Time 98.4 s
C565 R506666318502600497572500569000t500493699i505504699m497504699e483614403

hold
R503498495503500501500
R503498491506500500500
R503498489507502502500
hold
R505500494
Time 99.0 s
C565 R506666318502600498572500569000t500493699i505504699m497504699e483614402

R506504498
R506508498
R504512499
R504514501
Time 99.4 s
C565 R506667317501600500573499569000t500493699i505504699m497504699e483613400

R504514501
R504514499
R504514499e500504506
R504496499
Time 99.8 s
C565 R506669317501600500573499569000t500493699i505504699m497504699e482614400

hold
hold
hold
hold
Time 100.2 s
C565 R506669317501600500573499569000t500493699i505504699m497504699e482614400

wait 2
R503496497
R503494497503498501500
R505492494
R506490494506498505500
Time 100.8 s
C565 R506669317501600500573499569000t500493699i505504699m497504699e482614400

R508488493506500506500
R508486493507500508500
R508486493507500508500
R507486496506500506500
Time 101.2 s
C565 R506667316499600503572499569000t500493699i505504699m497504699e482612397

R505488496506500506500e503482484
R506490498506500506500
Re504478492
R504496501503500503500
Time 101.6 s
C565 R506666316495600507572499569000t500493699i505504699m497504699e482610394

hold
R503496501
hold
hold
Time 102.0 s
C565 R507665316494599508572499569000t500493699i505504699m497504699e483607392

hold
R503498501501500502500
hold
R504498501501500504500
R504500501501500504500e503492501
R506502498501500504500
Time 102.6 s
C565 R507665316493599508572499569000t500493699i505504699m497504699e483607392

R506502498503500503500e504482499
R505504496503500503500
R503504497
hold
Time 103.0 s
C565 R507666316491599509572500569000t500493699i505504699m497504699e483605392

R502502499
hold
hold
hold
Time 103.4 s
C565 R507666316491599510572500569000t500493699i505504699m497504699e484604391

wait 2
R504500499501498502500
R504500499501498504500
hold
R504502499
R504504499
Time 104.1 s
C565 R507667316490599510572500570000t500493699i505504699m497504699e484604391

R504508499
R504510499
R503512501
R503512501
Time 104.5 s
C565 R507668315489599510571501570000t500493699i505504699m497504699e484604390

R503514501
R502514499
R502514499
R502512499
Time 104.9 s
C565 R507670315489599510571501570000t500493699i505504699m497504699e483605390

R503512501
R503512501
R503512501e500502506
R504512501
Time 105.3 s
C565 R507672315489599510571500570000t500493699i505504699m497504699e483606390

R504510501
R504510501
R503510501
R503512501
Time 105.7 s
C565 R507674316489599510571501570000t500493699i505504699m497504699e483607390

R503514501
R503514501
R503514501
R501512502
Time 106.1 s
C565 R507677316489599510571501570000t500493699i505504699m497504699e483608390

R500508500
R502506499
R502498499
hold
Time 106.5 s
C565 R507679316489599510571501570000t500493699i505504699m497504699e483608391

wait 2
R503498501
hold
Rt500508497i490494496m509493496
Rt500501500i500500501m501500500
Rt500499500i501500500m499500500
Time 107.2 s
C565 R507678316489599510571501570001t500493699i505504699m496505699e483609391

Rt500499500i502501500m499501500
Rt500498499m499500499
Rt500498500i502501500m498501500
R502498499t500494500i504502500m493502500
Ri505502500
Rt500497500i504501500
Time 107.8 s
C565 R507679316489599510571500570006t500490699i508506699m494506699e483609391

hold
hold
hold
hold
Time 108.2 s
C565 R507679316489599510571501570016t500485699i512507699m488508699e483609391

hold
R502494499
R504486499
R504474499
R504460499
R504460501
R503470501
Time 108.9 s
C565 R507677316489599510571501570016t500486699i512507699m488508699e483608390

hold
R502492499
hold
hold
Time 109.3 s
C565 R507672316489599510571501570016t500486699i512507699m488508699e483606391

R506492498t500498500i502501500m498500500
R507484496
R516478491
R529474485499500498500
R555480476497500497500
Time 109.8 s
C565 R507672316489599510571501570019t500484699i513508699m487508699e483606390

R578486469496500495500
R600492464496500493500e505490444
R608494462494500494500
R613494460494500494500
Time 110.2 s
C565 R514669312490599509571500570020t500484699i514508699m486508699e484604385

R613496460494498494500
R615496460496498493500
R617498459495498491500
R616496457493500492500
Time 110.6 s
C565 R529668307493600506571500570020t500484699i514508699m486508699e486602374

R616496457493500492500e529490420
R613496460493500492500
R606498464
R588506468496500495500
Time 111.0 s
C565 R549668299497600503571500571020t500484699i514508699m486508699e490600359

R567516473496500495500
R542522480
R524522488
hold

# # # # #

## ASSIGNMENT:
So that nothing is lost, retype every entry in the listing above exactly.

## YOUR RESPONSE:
Time 98.4 s
C565 R506666318502600497572500569000t500493699i505504699m497504699e483614403

hold
R503498495503500501500
R503498491506500500500
R503498489507502502500
hold
R505500494
Time 99.0 s
C565 R506666318502600498572500569000t500493699i505504699m497504699e483614402

R506504498
R506508498
R504512499
R504514501
Time 99.4 s
C565 R506667317501600500573499569000t500493699i505504699m497504699e483613400

R504514501
R504514499
R504514499e500504506
R504496499
Time 99.8 s
C565 R506669317501600500573499569000t500493699i505504699m497504699e482614400

hold
hold
hold
hold
Time 100.2 s
C565 R506669317501600500573499569000t500493699i505504699m497504699e482614400

wait 2
R503496497
R503494497503498501500
R505492494
R506490494506498505500
Time 100.8 s
C565 R506669317501600500573499569000t500493699i505504699m497504699e482614400

R508488493506500506500
R508486493507500508500
R508486493507500508500
R507486496506500506500
Time 101.2 s
C565 R506667316499600503572499569000t500493699i505504699m497504699e482612397

R505488496506500506500e503482484
R506490498506500506500
Re504478492
R504496501503500503500
Time 101.6 s
C565 R506666316495600507572499569000t500493699i505504699m497504699e482610394

hold
R503496501
hold
hold
Time 102.0 s
C565 R507665316494599508572499569000t500493699i505504699m497504699e483607392

hold
R503498501501500502500
hold
R504498501501500504500
R504500501501500504500e503492501
R506502498501500504500
Time 102.6 s
C565 R507665316493599508572499569000t500493699i505504699m497504699e483607392

R506502498503500503500e504482499
R505504496503500503500
R503504497
hold
Time 103.0 s
C565 R507666316491599509572500569000t500493699i505504699m497504699e483605392

R502502499
hold
hold
hold
Time 103.4 s
C565 R507666316491599510572500569000t500493699i505504699m497504699e484604391

wait 2
R504500499501498502500
R504500499501498504500
hold
R504502499
R504504499
Time 104.1 s
C565 R507667316490599510572500570000t500493699i505504699m497504699e484604391

R504508499
R504510499
R503512501
R503512501
Time 104.5 s
C565 R507668315489599510571501570000t500493699i505504699m497504699e484604390

R503514501
R502514499
R502514499
R502512499
Time 104.9 s
C565 R507670315489599510571501570000t500493699i505504699m497504699e483605390

R503512501
R503512501
R503512501e500502506
R504512501
Time 105.3 s
C565 R507672315489599510571500570000t500493699i505504699m497504699e483606390

R504510501
R504510501
R503510501
R503512501
Time 105.7 s
C565 R507674316489599510571501570000t500493699i505504699m497504699e483607390

R503514501
R503514501
R503514501
R501512502
Time 106.1 s
C565 R507677316489599510571501570000t500493699i505504699m497504699e483608390

R500508500
R502506499
R502498499
hold
Time 106.5 s
C565 R507679316489599510571501570000t500493699i505504699m497504699e483608391

wait 2
R503498501
hold
Rt500508497i490494496m509493496
Rt500501500i500500501m501500500
Rt500499500i501500500m499500500
Time 107.2 s
C565 R507678316489599510571501570001t500493699i505504699m496505699e483609391

Rt500499500i502501500m499501500
Rt500498499m499500499
Rt500498500i502501500m498501500
R502498499t500494500i504502500m493502500
Ri505502500
Rt500497500i504501500
Time 107.8 s
C565 R507679316489599510571500570006t500490699i508506699m494506699e483609391

hold
hold
hold
hold
Time 108.2 s
C565 R507679316489599510571501570016t500485699i512507699m488508699e483609391

hold
R502494499
R504486499
R504474499
R504460499
R504460501
R503470501
Time 108.9 s
C565 R507677316489599510571501570016t500486699i512507699m488508699e483608390

hold
R502492499
hold
hold
Time 109.3 s
C565 R507672316489599510571501570016t500486699i512507699m488508699e483606391

R506492498t500498500i502501500m498500500
R507484496
R516478491
R529474485499500498500
R555480476497500497500
Time 109.8 s
C565 R507672316489599510571501570019t500484699i513508699m487508699e483606390

R578486469496500495500
R600492464496500493500e505490444
R608494462494500494500
R613494460494500494500
Time 110.2 s
C565 R514669312490599509571500570020t500484699i514508699m486508699e484604385

R613496460494498494500
R615496460496498493500
R617498459495498491500
R616496457493500492500
Time 110.6 s
C565 R529668307493600506571500570020t500484699i514508699m486508699e486602374

R616496457493500492500e529490420
R613496460493500492500
R606498464
R588506468496500495500
Time 111.0 s
C565 R549668299497600503571500571020t500484699i514508699m486508699e490600359

R567516473496500495500
R542522480
R524522488
hold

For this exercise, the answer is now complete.